She slammed the pot down on the stove, hitting the jar of sugar in the process which slipped and fell. He winced as the glass shattered. His mother was falling to pieces before him and he backed up a few steps. Only he ended up tripping on his shoes, falling forward onto the broken shards.

'I'm sorry, beta, here,' she cried out, reaching out to catch him just in time. His right side scraped the floor. She seemed more like her normal self now, soothing him, he didn't even realize something was hurting. There was tiny flecks of red on her dupatta as she dabbed at his right knee.

'It's gone in,' she mumbled distractedly. In the next few minutes, he realised he was in pain but bravely tried not to show her, as she found another cut on his hand and cleaned and bandaged both of them.

Finally when she was done, he was swinging his legs over the edge of the charpai, and she was sitting beside him, she said quietly, 'Rehan, listen to me… Baba's dead, beta.'

She told him Baba's friend had just called, when he'd been outside playing. Rehan knew then that she didn't know any better, because Uncle Samir was always joking and his father always said never to take him seriously. His favourite line was 'Samir, yaar tu kab baraa hoga!' It was Rehan's favourite line too, it meant Samir Uncle always acted like he was still a kid, and he talked to Rehan about things he understood. He didn't have those boring grown up talks his parents sometimes did, when they thought he was asleep or busy playing. Those talks that gave his father a grim, haunted look and his mother inevitably ended up in tears.

He sat there, bewildered, and waited for his mother to stop crying enough to explain what 'dead' meant. When she finally did, he refused to believe her and told her he was waiting for Baba to come home, he was better at explaining things that she was anyway. That set her off again so he wrapped his small arms around her, patted her back and told her he would wait for Samir Uncle if the mention of Baba upset her so much.

A few hours later, when he almost couldn't take being alone with his mother when she was in this strange, teary state anymore, Uncle Samir and some men from the rest of the neighbourhood came. His mother handed him over to Samir Uncle, a lot of aunties with somber faces and holding Siparaa's close to their chests came and went to his mother. He heard the wails, Uncle Samir explaining and there was a charpai with a white sheet over it that he wasn't allowed to look under. He heard one of the elders of the mohala mention that it didn't even look like his father.

His Baba was the misshapen form under the sheet? Samir Uncle saw his frightened expression and drew him closer. They sent him to the women a little later, and when he was allowed back the sheet was gone, instead a crude wooden box was on the charpai. The top half of it was open and he was about to lean in to make sure they hadn't made a mistake, it couldn't possibly be his father, why would he be so still? His father laughed a lot, even though he was tired, and he played with him whenever he was home. Why wasn't he moving?

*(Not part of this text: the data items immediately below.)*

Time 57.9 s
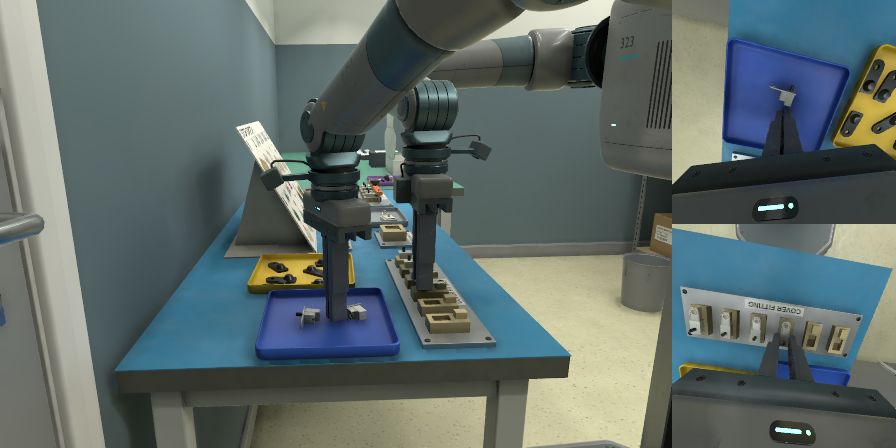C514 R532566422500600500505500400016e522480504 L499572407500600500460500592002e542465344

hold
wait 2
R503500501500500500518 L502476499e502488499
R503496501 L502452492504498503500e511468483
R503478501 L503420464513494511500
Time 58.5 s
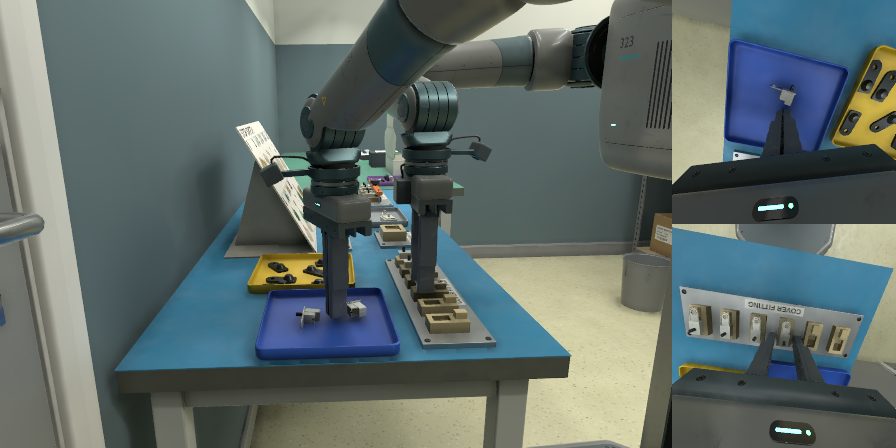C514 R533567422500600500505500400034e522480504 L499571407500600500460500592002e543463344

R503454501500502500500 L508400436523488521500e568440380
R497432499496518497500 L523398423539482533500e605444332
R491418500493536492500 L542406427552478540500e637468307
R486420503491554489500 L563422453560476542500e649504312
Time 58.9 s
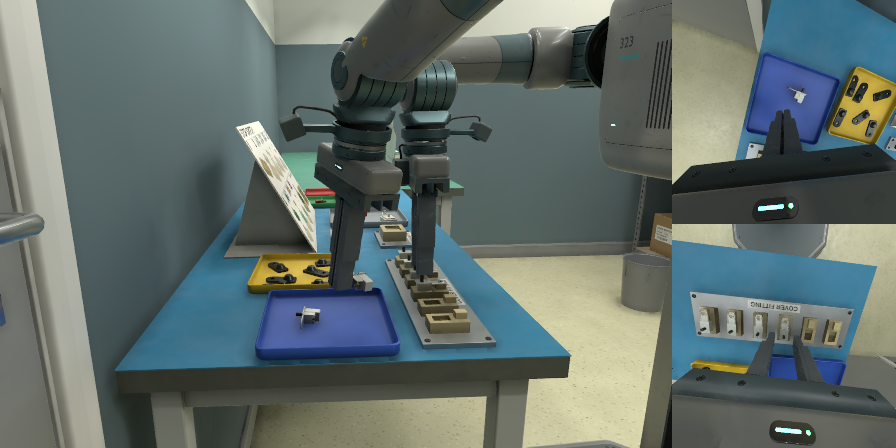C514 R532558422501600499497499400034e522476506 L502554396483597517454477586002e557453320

He felt the pull on his arm before he heard his mother admonishing sharply, 'No, Samir, don't let him look! I don't want Rehan to see him like this!'

The men made way for his mother and a few of the other women. Samir uncle dragged him outside the room, Rehan kept looking over his shoulder but the world had stopped making sense.

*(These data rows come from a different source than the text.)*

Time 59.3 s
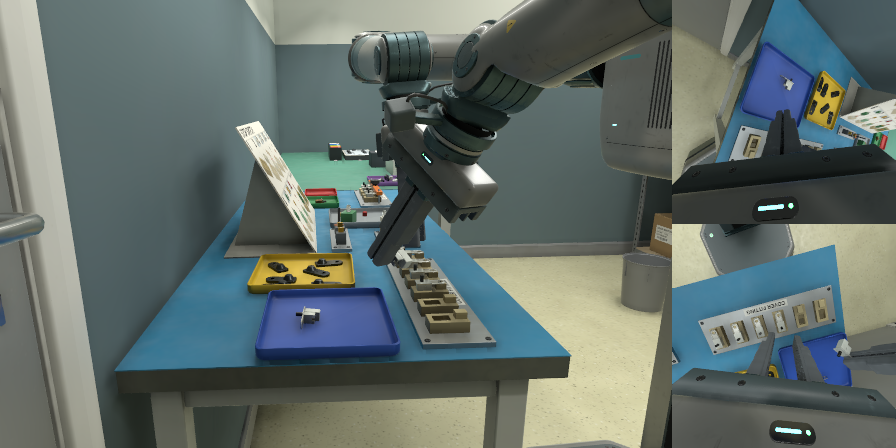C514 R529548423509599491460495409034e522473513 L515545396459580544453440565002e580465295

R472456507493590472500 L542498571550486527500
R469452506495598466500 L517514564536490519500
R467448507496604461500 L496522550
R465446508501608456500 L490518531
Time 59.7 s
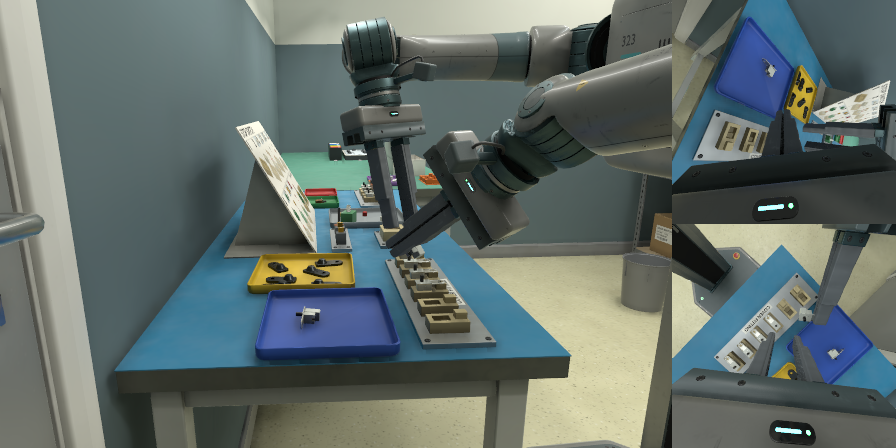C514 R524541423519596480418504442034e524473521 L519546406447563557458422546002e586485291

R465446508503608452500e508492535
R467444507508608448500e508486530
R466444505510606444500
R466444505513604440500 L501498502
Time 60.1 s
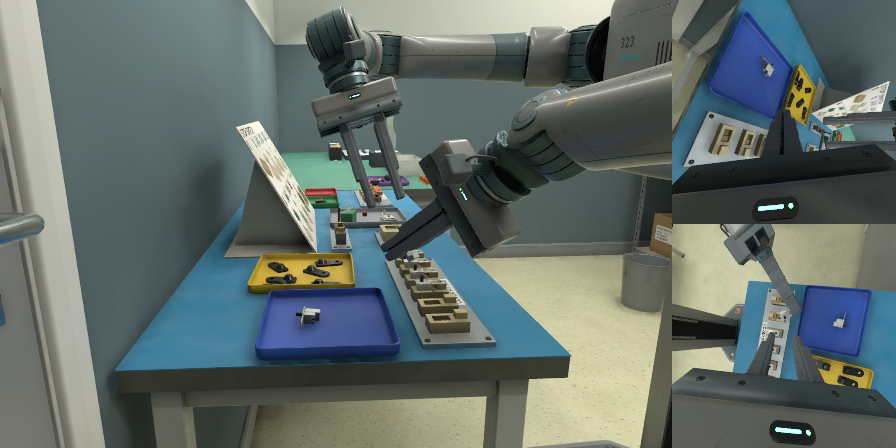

Samir uncle's voice croaked as he taught Rehan how to offer the nimaz-e-janazah. The boy obeyed, not understanding why the words he had to utter were suddenly different. Once the prayer was over, some of the men went to lift the charpai onto their shoulders. Samir uncle had to pry his mother away first, she was gripping the edge of the coffin and tears were racing down her face, dripping into the folds of her dupatta silently.

Rehan wanted to stay with her, but she gave him a gentle shove back towards Samir uncle. 'Go. I'll be right here when you come back.'

He noticed her voice was hoarse, like Samir uncle's. His father wasn't coming home and his mother didn't even sound like his mother anymore. He wished this day would end. Maybe if he curled up on his bed, willed himself to sleep and everything would be back to normal when he woke up.

But the nightmare of a day dragged on.

Rehan walked with the stream of men escorting the coffin, until they passed by a masjid and reached a field with overgrown grass and stones placed at odd intervals.

'Say goodbye to your father and pray for him,' Samir uncle told him gently. They stood to one side, watching the men, some of them were friends of his father, but most of them were people from their street he knew only as the fathers of his friends.

He started crying when they lowered the body into the cold, muddy ground. His tears became screams when the men started to leave after they had piled dirt on top of his father.

'Why are you leaving Baba in there?' he kept asking them, but none of their answers placated him. Some of the uncles told Samir Uncle to take him away, this was no place for a child they said, but he refused to leave without his father.

In the end, kicking and screaming, fists pounding on Samir Uncle's back, he was carried back to a house that didn't feel like home anymore. Exhausted from the strange day, he eventually fell asleep, curled up with his head on his mother's lap.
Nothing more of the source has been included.